A 40 anni dal terremoto dell’Irpinia, in Italia, gran parte del costruito risulta ancora realizzato in assenza di norme antisismiche".

Alle 19 e 34 del 23 Novembre del 1980 il sisma colpì l´Irpinia, la Basilicata e una limitata area della Puglia. Il Coronavirus non può far dimenticare quanto accadde 40 anni fa. La magnitudo fu di 6.9 della Richter provocando danni del X grado della scala Mercalli causò più di 2500 morti, 8.848 feriti e circa 300 mila senzatetto.

Alcuni comuni come Sant´Angelo dei Lombardi, Lioni, Conza della Campania, Castelnuovo di Conza, Santomenna, Laviano, Muro Lucano furono praticamente rasi al suolo. Dei 679 comuni delle province di Avellino, Benevento, Caserta, Matera, Napoli, Potenza, Salerno e Foggia, ben 506 ebbero danni. Nei 36 comuni dell’area epicentrale gli alloggi distrutti furono 20.000. A distanza di 40 anni, un significativo evento online con testimonianze di quello che accadde allora e negli anni a seguire per la ricostruzione e relazioni scientifiche, ideato e voluto dalla Società Italiana di Geologia Ambientale, da ReMtech, dagli Ordini Regionali dei Geologi di Puglia e Basilicata, ricorderà quanto accadde in “Irpinia 1980 – 2020: rischio sismico e resilienza in un paese fragile. Avremo la General Manager di RemTech, Silvia Paparella. RemTech perché è l’unico evento internazionale permanente specializzato anche sul tema del rischio sismico e che si svolgerà nel 2021 a Ferrara”. Lo ha affermato il geologo Antonello Fiore, Presidente Nazionale della Società Italiana di Geologia Ambientale.



In 160 in Italia ben 36 terremoti disastrosi e oltre 150.000 morti. Domani pomeriggio l’evento per non dimenticare e che vedrà insieme geologi e sismologi, ma non solo.


"Non dobbiamo dimenticare che solo nei 160 anni trascorsi dall´Unità d’Italia il nostro Paese è stato colpito da ben 36 terremoti disastrosi; in media un disastro sismico ogni quattro anni e mezzo. Questi terremoti hanno causato oltre 150.000 vittime e hanno danneggiato gravemente oltre 1.600 località, incluse grandi città come Rimini, L’Aquila, Avellino, Potenza, Cosenza, Vibo Valentia, Reggio Calabria e Messina. Oggi una parte preponderante del costruito – ha proseguito Fiore - che include case, scuole, chiese, edifici industriali e infrastrutture in generale, risulta realizzato in assenza di norme antisismiche, pur trovandosi in aree la cui pericolosità è ampiamente riconosciuta dalla comunità scientifica: una situazione questa che si riscontra diffusamente da nord a sud del Paese.
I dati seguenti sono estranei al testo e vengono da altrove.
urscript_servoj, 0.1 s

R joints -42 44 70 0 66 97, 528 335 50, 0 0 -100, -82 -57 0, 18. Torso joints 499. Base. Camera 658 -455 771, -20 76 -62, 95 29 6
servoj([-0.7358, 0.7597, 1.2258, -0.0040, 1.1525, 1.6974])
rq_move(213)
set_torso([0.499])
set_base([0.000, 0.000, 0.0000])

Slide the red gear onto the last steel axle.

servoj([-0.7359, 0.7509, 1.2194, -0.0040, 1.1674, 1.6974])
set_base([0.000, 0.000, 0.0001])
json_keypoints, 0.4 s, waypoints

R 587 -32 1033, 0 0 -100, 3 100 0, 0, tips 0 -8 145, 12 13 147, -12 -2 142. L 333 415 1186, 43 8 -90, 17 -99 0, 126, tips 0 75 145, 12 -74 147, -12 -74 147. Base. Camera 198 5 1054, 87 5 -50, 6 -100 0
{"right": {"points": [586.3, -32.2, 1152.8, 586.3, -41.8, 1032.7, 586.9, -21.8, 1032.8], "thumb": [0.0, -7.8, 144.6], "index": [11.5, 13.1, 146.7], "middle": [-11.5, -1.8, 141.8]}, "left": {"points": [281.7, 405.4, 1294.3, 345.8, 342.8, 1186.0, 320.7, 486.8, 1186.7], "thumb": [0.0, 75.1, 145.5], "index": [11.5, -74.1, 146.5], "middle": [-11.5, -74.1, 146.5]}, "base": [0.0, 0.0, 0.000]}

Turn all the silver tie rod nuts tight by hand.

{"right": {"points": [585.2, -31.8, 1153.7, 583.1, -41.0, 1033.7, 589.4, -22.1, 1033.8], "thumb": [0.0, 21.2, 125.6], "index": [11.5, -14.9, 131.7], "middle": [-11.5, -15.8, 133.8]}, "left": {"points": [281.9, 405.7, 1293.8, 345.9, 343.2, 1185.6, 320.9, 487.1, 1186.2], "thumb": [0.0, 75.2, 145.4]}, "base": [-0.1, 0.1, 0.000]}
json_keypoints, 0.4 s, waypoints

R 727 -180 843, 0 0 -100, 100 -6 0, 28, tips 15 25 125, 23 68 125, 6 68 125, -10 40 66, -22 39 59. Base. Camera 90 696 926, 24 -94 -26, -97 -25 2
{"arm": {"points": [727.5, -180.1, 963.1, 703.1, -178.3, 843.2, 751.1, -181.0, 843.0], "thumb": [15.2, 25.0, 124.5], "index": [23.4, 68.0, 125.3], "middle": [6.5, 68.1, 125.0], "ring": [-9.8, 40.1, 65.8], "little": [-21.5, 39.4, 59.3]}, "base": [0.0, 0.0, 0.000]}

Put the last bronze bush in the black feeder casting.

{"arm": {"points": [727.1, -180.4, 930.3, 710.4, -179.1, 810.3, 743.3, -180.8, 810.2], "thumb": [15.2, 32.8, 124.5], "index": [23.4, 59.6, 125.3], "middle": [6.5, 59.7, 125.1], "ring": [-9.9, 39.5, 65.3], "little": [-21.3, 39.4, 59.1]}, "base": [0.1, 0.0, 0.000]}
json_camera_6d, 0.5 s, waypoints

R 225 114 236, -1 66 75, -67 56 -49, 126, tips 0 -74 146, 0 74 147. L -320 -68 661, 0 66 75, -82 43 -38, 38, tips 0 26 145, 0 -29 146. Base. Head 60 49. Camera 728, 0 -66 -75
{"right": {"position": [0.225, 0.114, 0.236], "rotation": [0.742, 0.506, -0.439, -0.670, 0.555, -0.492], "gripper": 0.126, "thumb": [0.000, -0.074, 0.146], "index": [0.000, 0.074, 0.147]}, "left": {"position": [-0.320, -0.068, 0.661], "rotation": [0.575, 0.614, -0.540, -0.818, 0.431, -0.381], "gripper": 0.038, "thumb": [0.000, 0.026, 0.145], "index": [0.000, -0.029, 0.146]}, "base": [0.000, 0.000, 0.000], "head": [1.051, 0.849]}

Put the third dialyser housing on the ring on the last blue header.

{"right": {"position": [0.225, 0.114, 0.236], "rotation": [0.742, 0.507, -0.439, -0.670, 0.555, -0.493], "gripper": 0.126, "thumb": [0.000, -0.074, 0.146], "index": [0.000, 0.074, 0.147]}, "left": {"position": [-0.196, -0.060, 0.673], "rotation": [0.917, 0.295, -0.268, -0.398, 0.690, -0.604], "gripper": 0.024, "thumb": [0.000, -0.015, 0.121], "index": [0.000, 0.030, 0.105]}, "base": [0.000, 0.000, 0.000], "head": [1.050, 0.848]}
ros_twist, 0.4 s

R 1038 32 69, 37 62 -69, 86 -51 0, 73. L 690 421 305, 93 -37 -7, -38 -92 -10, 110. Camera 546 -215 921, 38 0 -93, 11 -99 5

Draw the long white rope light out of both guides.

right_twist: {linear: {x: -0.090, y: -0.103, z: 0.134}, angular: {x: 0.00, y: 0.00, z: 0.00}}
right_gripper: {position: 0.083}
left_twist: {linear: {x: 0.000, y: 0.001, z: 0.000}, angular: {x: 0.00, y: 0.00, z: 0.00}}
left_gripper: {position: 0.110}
Abbiamo voluto organizzare questo evento a 40 anni di distanza dal terremoto che colpi l´Italia nel 1980 non solo per ricordare le vittime di quel disastro e le forti difficoltà che i sopravvissuti dovettero affrontare negli anni successivi per tornare a vivere una vita definibile normale, ma anche per ricordare tutte le vittime e i sopravvissuti di quello che è certamente il rischio geologico più severo per la popolazione, per l’edificato, per il patrimonio monumentale, per le attività produttive e per la coesione sociale. Il nostro obiettivo è mettere in primo piano la forza della nostra consapevolezza e la qualità degli studi oggi disponibili, allo stesso tempo stimolando l´azione delle istituzioni e la lungimiranza della classe politica verso una efficace prevenzione del rischio sismico, contro ogni forma di rassegnazione e fatalismo".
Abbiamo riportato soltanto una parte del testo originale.